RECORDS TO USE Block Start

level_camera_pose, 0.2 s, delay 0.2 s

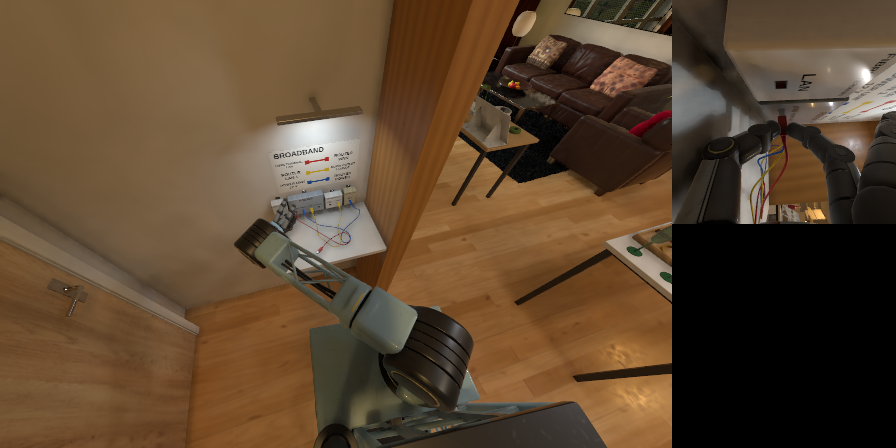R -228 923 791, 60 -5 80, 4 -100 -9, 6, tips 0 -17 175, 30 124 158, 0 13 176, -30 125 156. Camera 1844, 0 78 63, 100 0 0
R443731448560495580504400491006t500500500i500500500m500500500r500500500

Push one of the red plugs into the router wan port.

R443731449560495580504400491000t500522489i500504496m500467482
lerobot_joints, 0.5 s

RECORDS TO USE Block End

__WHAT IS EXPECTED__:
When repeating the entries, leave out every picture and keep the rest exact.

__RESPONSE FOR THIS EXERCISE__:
level_camera_pose, 0.2 s, delay 0.2 s

R -228 923 791, 60 -5 80, 4 -100 -9, 6, tips 0 -17 175, 30 124 158, 0 13 176, -30 125 156. Camera 1844, 0 78 63, 100 0 0
R443731448560495580504400491006t500500500i500500500m500500500r500500500

Push one of the red plugs into the router wan port.

R443731449560495580504400491000t500522489i500504496m500467482
lerobot_joints, 0.5 s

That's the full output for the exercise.